Après la lecture du formidable
Patria, consacré aux séquelles de la lutte armée au pays basque espagnol, voici les 600 pages d'
Oiseaux de passage, la biographie d'un cinquantenaire décidé à consigner jour après jour les détails de sa vie jusqu'au moment où il se suicidera, puisqu'il s'accorde le délai d'un an pour mettre en ordre les morceaux épars de son existence.
Toni est habité par le sentiment de ses échecs et ravagé par un quotidien qui ne lui accorde plus grand plaisir, mais frustrations et humiliations. Son mariage avec la talentueuse Amalia, présentatrice à la radio, s'est achevé quand elle a décidé de vivre au grand jour son homosexualité et divorcé. Leur fils Nikita a été confié à la garde de sa mère, mais son éducation – ou absence d'éducation – en a fait un adolescent, puis un jeune adulte sans repères. Quant à son métier de professeur de philosophie, Toni le vit comme une contrainte essentiellement alimentaire. Pourquoi tenir à la vie quand elle vous envoie sans cesse dans des impasses ? Seuls réconforts sur ce chemin de solitude, l'affectueuse Pepa, sa chienne, et Pattarsouille, le copain d'enfance estropié par les attentats de la gare d'Atocha, à Madrid, en 2004.
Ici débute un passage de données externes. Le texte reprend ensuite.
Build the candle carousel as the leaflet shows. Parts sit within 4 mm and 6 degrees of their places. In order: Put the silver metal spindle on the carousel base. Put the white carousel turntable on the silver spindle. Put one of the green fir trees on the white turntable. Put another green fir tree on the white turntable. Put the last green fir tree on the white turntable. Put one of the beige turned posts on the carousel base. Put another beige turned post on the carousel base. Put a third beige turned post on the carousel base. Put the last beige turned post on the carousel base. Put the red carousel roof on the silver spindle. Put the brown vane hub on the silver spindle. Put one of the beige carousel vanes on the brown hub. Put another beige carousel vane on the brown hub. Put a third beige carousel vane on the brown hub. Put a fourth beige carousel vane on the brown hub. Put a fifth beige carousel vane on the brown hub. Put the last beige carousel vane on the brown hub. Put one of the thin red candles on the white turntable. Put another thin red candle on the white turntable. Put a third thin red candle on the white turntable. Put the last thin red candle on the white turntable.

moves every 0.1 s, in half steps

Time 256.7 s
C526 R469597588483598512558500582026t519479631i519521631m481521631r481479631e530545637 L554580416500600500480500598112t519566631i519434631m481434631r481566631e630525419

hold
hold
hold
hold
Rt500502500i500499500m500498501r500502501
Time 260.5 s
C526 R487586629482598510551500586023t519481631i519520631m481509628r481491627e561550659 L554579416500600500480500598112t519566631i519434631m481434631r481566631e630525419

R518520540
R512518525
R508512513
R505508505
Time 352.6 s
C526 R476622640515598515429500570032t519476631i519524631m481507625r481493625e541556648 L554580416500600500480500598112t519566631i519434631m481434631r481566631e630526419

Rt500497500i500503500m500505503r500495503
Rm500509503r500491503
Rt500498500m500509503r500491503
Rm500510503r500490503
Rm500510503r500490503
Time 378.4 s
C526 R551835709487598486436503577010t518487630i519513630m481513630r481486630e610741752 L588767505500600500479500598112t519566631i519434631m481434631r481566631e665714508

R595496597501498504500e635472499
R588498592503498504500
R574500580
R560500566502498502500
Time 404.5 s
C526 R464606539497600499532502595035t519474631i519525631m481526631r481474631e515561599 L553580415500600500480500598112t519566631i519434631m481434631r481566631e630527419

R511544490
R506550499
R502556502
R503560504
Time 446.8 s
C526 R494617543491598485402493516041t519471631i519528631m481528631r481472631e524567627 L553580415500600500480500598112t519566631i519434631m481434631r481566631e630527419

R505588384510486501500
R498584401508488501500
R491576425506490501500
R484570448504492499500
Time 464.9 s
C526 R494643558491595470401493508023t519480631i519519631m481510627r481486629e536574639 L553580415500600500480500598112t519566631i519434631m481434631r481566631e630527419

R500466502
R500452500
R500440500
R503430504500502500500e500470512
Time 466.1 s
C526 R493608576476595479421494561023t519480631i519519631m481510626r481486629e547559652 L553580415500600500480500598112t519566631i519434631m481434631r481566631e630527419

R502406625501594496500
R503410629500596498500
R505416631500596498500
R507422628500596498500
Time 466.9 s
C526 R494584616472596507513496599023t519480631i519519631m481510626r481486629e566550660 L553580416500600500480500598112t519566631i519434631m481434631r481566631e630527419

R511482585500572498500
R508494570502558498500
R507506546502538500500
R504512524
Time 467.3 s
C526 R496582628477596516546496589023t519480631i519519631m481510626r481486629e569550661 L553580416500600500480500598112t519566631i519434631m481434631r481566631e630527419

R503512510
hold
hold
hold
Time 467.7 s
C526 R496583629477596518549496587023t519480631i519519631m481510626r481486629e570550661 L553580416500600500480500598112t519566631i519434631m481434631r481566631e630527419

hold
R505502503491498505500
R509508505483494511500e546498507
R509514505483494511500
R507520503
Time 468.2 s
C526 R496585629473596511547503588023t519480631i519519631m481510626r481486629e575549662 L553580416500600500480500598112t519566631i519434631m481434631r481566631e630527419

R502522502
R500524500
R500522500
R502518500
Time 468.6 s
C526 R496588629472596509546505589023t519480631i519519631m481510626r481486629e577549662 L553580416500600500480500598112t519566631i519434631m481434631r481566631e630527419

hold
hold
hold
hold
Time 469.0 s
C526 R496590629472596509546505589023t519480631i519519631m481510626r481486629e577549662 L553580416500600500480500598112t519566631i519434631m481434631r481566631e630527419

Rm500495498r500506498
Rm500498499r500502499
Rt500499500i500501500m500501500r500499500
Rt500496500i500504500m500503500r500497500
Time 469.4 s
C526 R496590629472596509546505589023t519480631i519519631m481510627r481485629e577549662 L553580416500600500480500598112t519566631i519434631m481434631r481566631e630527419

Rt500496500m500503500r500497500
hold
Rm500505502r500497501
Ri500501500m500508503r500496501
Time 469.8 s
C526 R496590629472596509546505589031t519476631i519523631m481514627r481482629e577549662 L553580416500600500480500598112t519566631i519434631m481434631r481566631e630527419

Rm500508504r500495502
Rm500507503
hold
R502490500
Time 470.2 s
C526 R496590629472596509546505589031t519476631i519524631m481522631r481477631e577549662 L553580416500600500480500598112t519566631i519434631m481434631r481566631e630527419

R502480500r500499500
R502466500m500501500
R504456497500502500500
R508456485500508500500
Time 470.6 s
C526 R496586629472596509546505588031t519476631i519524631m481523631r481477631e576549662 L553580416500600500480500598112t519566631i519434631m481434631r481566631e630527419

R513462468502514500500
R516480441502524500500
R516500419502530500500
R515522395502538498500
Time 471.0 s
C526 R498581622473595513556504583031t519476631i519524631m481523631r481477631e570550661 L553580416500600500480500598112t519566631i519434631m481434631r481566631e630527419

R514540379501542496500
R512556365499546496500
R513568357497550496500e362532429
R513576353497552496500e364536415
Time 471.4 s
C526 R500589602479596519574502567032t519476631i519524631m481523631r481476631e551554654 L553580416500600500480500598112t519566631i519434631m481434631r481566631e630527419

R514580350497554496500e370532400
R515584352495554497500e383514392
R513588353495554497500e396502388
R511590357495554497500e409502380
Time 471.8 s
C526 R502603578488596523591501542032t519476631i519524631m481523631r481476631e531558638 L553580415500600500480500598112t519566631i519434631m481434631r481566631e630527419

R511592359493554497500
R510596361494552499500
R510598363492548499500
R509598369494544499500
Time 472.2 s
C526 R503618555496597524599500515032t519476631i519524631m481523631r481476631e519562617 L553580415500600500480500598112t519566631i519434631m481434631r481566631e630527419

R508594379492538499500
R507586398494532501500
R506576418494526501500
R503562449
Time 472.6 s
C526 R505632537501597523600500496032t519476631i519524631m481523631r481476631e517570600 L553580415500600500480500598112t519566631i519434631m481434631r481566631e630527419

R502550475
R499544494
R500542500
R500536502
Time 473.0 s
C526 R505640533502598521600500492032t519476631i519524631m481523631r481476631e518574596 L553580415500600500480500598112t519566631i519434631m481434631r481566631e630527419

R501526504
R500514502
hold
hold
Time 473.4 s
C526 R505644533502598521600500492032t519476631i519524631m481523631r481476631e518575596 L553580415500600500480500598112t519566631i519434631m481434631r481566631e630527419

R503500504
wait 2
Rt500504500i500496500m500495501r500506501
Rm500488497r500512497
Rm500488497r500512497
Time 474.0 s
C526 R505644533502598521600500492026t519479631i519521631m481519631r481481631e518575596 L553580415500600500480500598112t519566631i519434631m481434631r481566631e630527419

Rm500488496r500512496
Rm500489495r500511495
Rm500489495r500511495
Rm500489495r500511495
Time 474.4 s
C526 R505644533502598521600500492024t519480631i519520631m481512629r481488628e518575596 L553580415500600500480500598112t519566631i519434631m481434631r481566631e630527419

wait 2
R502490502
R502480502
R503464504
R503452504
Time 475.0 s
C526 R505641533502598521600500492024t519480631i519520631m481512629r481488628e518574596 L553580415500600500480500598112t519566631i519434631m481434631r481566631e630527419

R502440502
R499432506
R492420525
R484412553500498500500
Ce gros, gros roman a l'ambition de faire le portrait d'une Espagne au bord de la crise de nerfs, pour paraphraser le film jubilatoire de
Pedro Almodóvar. Déliquescence du système éducatif, familles éclatées, dangers du séparatisme, franquisme, misère sexuelle, démence sénile, EHPAD, attentats terroristes, complaisance des médias, féminisme post-♯MeeToo, vous trouverez tout sur l'époque. Hélas, tout finit par devenir trop. Toni tient beaucoup d'un atrabilaire qui ne voit le monde que par le petit côté de la lorgnette. Il ronchonne, critique, rouspète, soupire, déplore sans jamais sortir de sa condition de mâle blessé. le récit se transforme en une longue plainte qui devient presque dérisoire face à l'apathie du protagoniste principal. le lecteur est saisi de l'envie irrépressible de saisir notre homme par les revers de sa veste et de le secouer un bon coup.
Là où un
Eshkol Nevo réussissait à nous embarquer dans
La dernière interview avec humour et dérision de soi,
Fernando Aramburu nous tire sans cesse par le paletot et on finit par y aller un peu à reculons. Dommage, le roman aurait gagné à être allégé pour nous emmener avec les
oiseaux de passage – les martinets qui veillent sur Toni – dans les cieux enfin dégagés de sa crise existentielle.